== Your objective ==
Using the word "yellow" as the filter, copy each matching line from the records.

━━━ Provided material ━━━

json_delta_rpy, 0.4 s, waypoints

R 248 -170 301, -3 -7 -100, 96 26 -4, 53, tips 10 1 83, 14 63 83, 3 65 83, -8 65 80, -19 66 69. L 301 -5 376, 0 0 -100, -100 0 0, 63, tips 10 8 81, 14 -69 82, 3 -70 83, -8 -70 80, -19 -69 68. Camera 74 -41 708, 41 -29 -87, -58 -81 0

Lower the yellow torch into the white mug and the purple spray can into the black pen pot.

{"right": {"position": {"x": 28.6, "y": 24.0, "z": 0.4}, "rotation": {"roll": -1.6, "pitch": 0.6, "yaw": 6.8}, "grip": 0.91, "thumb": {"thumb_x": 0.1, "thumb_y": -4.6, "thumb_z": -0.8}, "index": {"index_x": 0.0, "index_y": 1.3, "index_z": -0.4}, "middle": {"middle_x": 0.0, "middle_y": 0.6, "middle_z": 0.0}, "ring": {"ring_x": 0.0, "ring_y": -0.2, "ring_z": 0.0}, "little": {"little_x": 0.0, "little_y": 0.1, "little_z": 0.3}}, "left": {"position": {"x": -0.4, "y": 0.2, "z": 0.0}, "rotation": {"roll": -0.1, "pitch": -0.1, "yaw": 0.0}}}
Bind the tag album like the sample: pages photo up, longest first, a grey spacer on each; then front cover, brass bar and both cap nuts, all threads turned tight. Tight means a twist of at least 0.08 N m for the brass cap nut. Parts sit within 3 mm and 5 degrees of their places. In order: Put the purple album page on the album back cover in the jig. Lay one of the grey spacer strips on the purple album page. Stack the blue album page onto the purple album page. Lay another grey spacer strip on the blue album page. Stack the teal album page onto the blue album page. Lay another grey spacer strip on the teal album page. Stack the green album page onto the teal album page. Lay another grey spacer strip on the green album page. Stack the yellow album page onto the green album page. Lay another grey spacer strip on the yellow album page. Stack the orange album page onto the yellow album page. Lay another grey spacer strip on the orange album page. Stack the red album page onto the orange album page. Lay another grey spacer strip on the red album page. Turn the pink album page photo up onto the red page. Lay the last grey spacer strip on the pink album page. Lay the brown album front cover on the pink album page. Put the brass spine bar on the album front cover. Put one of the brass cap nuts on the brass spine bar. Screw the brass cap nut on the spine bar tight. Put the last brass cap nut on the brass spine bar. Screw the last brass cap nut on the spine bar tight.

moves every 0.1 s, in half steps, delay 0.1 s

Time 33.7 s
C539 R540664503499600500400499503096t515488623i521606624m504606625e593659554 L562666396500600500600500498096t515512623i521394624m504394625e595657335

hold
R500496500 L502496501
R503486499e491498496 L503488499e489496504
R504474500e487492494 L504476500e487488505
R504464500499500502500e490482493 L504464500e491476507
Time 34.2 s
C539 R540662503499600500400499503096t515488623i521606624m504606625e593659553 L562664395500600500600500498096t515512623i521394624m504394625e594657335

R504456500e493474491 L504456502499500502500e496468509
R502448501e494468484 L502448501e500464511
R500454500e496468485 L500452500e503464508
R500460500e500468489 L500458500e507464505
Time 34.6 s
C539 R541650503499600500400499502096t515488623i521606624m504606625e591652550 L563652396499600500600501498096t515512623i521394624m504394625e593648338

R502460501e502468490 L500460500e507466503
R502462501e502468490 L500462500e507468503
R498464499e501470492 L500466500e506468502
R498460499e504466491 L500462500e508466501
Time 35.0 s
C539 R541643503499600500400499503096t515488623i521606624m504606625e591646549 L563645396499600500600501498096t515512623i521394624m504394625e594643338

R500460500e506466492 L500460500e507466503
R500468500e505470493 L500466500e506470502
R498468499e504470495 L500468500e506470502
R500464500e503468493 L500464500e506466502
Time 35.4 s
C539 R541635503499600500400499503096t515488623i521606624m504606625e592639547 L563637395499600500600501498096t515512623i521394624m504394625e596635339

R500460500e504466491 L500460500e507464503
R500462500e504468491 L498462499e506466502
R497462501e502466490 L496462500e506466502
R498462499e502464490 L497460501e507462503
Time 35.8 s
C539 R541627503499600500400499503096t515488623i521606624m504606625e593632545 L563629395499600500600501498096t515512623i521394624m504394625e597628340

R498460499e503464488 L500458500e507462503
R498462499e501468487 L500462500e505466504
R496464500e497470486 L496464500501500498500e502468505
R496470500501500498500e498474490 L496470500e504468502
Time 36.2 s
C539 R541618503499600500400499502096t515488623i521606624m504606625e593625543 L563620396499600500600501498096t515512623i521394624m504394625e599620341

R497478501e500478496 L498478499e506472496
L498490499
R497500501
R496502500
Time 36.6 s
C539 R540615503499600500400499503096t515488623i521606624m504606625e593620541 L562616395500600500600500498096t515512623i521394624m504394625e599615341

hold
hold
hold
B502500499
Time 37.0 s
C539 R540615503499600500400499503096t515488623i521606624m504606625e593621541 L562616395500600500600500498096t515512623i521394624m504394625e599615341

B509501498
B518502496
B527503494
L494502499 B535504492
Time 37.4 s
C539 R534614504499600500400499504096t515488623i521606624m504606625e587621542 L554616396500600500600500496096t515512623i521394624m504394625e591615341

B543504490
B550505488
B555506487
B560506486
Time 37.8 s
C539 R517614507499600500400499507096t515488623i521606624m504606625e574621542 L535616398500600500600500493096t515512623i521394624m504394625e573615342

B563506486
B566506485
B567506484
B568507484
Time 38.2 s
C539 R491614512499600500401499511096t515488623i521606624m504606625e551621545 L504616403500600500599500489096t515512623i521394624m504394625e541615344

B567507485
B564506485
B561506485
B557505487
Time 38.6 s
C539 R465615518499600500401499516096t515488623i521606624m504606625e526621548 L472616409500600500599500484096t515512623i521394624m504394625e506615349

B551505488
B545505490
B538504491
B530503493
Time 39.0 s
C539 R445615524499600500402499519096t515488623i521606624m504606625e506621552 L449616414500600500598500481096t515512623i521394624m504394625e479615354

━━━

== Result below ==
Lower the yellow torch into the white mug and the purple spray can into the black pen pot.
Bind the tag album like the sample: pages photo up, longest first, a grey spacer on each; then front cover, brass bar and both cap nuts, all threads turned tight. Tight means a twist of at least 0.08 N m for the brass cap nut. Parts sit within 3 mm and 5 degrees of their places. In order: Put the purple album page on the album back cover in the jig. Lay one of the grey spacer strips on the purple album page. Stack the blue album page onto the purple album page. Lay another grey spacer strip on the blue album page. Stack the teal album page onto the blue album page. Lay another grey spacer strip on the teal album page. Stack the green album page onto the teal album page. Lay another grey spacer strip on the green album page. Stack the yellow album page onto the green album page. Lay another grey spacer strip on the yellow album page. Stack the orange album page onto the yellow album page. Lay another grey spacer strip on the orange album page. Stack the red album page onto the orange album page. Lay another grey spacer strip on the red album page. Turn the pink album page photo up onto the red page. Lay the last grey spacer strip on the pink album page. Lay the brown album front cover on the pink album page. Put the brass spine bar on the album front cover. Put one of the brass cap nuts on the brass spine bar. Screw the brass cap nut on the spine bar tight. Put the last brass cap nut on the brass spine bar. Screw the last brass cap nut on the spine bar tight.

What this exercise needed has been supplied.